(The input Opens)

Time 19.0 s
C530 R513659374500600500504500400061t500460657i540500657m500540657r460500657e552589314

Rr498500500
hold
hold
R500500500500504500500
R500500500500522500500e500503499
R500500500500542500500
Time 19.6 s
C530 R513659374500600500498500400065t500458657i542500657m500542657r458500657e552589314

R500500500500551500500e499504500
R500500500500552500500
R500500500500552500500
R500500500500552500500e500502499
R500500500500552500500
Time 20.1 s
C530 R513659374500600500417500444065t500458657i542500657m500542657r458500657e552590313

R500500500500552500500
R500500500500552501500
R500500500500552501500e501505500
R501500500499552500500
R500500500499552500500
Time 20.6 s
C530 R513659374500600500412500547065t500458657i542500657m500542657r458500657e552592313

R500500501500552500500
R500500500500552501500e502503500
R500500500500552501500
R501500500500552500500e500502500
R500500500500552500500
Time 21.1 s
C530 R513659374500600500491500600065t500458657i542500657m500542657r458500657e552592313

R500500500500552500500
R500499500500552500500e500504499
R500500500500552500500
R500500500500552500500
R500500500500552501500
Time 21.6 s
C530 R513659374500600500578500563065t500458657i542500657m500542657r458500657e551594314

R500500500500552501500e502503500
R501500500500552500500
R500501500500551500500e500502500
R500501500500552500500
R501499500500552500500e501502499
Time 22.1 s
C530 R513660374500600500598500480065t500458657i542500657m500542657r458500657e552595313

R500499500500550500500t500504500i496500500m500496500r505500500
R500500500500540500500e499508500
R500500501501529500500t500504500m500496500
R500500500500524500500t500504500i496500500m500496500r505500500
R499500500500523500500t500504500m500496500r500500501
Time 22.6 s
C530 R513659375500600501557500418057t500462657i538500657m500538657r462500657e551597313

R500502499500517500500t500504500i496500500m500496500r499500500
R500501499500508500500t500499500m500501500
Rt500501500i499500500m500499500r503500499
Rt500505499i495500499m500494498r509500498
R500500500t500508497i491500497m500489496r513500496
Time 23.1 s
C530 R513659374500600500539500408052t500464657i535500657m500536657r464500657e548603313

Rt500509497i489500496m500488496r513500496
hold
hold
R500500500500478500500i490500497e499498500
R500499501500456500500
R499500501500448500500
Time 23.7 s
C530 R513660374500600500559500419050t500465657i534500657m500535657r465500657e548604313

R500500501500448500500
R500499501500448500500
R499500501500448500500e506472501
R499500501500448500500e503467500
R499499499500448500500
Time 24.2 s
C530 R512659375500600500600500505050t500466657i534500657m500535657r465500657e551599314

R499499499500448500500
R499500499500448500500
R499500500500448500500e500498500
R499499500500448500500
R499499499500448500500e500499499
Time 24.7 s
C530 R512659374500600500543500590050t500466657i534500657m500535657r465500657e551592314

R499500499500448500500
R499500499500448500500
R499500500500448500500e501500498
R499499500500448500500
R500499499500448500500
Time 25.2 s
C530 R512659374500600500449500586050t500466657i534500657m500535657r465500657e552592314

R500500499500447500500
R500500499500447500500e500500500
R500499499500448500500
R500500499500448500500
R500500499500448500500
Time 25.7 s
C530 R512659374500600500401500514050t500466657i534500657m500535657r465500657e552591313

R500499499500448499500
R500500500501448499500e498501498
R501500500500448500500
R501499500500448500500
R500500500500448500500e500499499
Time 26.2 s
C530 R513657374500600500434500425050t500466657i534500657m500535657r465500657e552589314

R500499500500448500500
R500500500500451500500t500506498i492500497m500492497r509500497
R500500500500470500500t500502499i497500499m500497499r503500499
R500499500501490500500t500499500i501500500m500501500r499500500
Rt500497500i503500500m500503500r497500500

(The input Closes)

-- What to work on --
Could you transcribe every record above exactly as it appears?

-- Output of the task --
Time 19.0 s
C530 R513659374500600500504500400061t500460657i540500657m500540657r460500657e552589314

Rr498500500
hold
hold
R500500500500504500500
R500500500500522500500e500503499
R500500500500542500500
Time 19.6 s
C530 R513659374500600500498500400065t500458657i542500657m500542657r458500657e552589314

R500500500500551500500e499504500
R500500500500552500500
R500500500500552500500
R500500500500552500500e500502499
R500500500500552500500
Time 20.1 s
C530 R513659374500600500417500444065t500458657i542500657m500542657r458500657e552590313

R500500500500552500500
R500500500500552501500
R500500500500552501500e501505500
R501500500499552500500
R500500500499552500500
Time 20.6 s
C530 R513659374500600500412500547065t500458657i542500657m500542657r458500657e552592313

R500500501500552500500
R500500500500552501500e502503500
R500500500500552501500
R501500500500552500500e500502500
R500500500500552500500
Time 21.1 s
C530 R513659374500600500491500600065t500458657i542500657m500542657r458500657e552592313

R500500500500552500500
R500499500500552500500e500504499
R500500500500552500500
R500500500500552500500
R500500500500552501500
Time 21.6 s
C530 R513659374500600500578500563065t500458657i542500657m500542657r458500657e551594314

R500500500500552501500e502503500
R501500500500552500500
R500501500500551500500e500502500
R500501500500552500500
R501499500500552500500e501502499
Time 22.1 s
C530 R513660374500600500598500480065t500458657i542500657m500542657r458500657e552595313

R500499500500550500500t500504500i496500500m500496500r505500500
R500500500500540500500e499508500
R500500501501529500500t500504500m500496500
R500500500500524500500t500504500i496500500m500496500r505500500
R499500500500523500500t500504500m500496500r500500501
Time 22.6 s
C530 R513659375500600501557500418057t500462657i538500657m500538657r462500657e551597313

R500502499500517500500t500504500i496500500m500496500r499500500
R500501499500508500500t500499500m500501500
Rt500501500i499500500m500499500r503500499
Rt500505499i495500499m500494498r509500498
R500500500t500508497i491500497m500489496r513500496
Time 23.1 s
C530 R513659374500600500539500408052t500464657i535500657m500536657r464500657e548603313

Rt500509497i489500496m500488496r513500496
hold
hold
R500500500500478500500i490500497e499498500
R500499501500456500500
R499500501500448500500
Time 23.7 s
C530 R513660374500600500559500419050t500465657i534500657m500535657r465500657e548604313

R500500501500448500500
R500499501500448500500
R499500501500448500500e506472501
R499500501500448500500e503467500
R499499499500448500500
Time 24.2 s
C530 R512659375500600500600500505050t500466657i534500657m500535657r465500657e551599314

R499499499500448500500
R499500499500448500500
R499500500500448500500e500498500
R499499500500448500500
R499499499500448500500e500499499
Time 24.7 s
C530 R512659374500600500543500590050t500466657i534500657m500535657r465500657e551592314

R499500499500448500500
R499500499500448500500
R499500500500448500500e501500498
R499499500500448500500
R500499499500448500500
Time 25.2 s
C530 R512659374500600500449500586050t500466657i534500657m500535657r465500657e552592314

R500500499500447500500
R500500499500447500500e500500500
R500499499500448500500
R500500499500448500500
R500500499500448500500
Time 25.7 s
C530 R512659374500600500401500514050t500466657i534500657m500535657r465500657e552591313

R500499499500448499500
R500500500501448499500e498501498
R501500500500448500500
R501499500500448500500
R500500500500448500500e500499499
Time 26.2 s
C530 R513657374500600500434500425050t500466657i534500657m500535657r465500657e552589314

R500499500500448500500
R500500500500451500500t500506498i492500497m500492497r509500497
R500500500500470500500t500502499i497500499m500497499r503500499
R500499500501490500500t500499500i501500500m500501500r499500500
Rt500497500i503500500m500503500r497500500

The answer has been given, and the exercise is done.